Hello there!
I am still struggling with a binomial response over all categorical
variables (some of them with 3 levels, most with 2 levels). After
initial struggles with glm's (struggle coming from the data, not the
actual analysis) I have decided to prefer contingency tables. I have
my data such as:
response:
hunting.prev=c("success","fail","success","success","success","fail",...)

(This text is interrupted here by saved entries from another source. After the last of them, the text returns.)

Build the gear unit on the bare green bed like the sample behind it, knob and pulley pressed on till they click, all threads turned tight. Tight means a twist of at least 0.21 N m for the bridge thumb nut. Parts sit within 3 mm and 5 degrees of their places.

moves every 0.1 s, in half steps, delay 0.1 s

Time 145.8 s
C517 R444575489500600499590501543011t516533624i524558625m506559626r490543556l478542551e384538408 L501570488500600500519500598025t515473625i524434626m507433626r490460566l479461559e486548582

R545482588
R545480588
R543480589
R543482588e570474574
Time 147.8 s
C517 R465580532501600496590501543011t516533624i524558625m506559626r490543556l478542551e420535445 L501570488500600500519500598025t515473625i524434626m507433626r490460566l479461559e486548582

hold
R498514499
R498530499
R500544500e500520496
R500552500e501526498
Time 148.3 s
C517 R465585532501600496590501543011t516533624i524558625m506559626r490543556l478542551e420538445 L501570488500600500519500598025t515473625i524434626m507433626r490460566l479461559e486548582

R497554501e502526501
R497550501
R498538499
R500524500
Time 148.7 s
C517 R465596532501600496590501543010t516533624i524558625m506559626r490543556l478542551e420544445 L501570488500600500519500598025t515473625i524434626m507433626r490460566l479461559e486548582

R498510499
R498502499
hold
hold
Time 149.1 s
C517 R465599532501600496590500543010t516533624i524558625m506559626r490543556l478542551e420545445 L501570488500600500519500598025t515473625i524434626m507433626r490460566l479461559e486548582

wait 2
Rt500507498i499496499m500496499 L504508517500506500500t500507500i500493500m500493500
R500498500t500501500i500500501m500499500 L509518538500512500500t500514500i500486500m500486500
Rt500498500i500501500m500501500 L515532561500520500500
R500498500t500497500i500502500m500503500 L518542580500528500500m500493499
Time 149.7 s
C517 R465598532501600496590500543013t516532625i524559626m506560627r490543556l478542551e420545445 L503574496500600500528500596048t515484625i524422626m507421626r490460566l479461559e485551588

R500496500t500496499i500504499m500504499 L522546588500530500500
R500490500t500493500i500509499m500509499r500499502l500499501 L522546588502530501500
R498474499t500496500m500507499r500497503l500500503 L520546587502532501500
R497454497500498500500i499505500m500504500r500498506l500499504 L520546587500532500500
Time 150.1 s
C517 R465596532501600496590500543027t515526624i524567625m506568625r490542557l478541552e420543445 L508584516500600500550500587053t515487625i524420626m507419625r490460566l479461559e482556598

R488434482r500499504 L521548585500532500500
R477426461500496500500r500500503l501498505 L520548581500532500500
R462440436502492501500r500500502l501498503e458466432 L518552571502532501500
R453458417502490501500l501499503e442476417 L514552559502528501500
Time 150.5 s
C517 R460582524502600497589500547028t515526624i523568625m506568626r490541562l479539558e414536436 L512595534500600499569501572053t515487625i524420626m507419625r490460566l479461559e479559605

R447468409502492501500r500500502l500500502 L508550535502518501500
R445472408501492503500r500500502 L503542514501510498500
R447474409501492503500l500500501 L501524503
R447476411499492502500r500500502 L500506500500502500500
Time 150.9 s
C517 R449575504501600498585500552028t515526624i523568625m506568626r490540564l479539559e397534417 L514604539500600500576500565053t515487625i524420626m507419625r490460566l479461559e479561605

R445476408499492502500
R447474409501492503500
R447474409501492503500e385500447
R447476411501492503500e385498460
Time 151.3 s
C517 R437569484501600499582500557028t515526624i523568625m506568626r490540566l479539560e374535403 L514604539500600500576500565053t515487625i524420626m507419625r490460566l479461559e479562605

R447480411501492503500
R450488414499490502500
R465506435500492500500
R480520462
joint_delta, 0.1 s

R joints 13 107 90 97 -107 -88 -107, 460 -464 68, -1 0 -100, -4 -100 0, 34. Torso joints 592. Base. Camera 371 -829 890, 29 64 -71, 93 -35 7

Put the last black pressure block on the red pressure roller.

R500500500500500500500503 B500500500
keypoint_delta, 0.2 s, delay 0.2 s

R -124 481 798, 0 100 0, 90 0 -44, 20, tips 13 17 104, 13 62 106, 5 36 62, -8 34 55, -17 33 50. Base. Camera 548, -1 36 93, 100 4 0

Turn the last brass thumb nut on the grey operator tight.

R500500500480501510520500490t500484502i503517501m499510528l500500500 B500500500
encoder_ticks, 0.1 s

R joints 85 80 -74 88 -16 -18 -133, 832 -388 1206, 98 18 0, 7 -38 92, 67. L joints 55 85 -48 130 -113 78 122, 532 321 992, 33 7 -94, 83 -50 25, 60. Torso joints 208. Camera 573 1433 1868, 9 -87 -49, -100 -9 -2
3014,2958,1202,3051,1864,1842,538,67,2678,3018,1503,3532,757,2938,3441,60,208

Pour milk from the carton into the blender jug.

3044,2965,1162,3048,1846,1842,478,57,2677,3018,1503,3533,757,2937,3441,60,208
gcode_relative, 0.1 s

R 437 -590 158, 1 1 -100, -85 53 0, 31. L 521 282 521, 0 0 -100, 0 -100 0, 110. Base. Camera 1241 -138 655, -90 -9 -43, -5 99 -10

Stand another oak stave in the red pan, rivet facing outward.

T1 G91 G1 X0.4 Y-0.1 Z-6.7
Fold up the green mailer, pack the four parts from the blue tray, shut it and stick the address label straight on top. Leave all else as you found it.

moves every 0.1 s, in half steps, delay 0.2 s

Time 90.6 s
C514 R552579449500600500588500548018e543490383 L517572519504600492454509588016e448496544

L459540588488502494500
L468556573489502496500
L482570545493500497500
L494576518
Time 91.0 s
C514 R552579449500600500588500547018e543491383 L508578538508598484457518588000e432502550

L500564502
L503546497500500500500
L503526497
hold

one of 21 surveyed variables:
groupsize=c("small","large","small","small","small","large"...)
...
now...
It is intuitive to me that I will have to split up each variable by
its level(s), thus creating 2 new variables for groupsize (as an
example) holding the counts of small hunting parties when the
hunting.prev was a success and so on. I could write a function to do
that for me, however, never intend to reinvent the wheel. I would like
my data to look like that:
hunting prev groupsize-small groupsize-large dogs-yes
dogs-no guns-yes guns-no...
success 12 2 4 14 23 12...
failure 1 6 34 0 12 3...
of course, hunting.prev would only be needed to create the index via
hunting.prev=="success" and is here used to indicate what each row
means. My questions would be:
a) how to count and split each categorical variable by a response
variable, how to create a 2x20something (contingency) table and how
far a prop.test() approach or a chi? may be more appropriate to
actually analyze the data.
b) how do you guys create R output so that it's formatted in nice
columns and rows?
Hope to see help,
Thanks!